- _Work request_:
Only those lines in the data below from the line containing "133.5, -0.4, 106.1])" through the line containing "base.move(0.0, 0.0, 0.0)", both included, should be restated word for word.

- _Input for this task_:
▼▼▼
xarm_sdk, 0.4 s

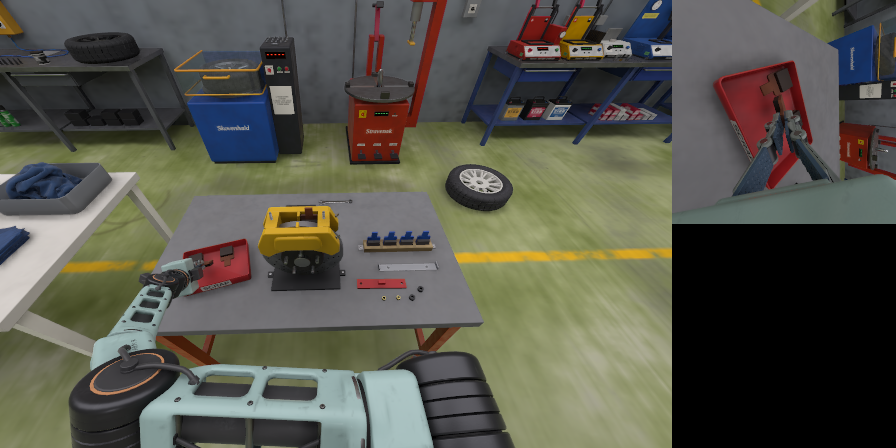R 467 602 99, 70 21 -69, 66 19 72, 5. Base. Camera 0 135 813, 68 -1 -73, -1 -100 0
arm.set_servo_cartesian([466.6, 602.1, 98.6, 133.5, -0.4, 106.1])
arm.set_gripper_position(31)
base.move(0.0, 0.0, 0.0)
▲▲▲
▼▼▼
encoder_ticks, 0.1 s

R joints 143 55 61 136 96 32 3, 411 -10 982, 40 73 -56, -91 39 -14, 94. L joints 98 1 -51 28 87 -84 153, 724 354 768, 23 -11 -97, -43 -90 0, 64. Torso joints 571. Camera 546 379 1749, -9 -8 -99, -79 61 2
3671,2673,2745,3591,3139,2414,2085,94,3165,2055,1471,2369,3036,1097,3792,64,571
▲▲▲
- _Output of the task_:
arm.set_servo_cartesian([466.6, 602.1, 98.6, 133.5, -0.4, 106.1])
arm.set_gripper_position(31)
base.move(0.0, 0.0, 0.0)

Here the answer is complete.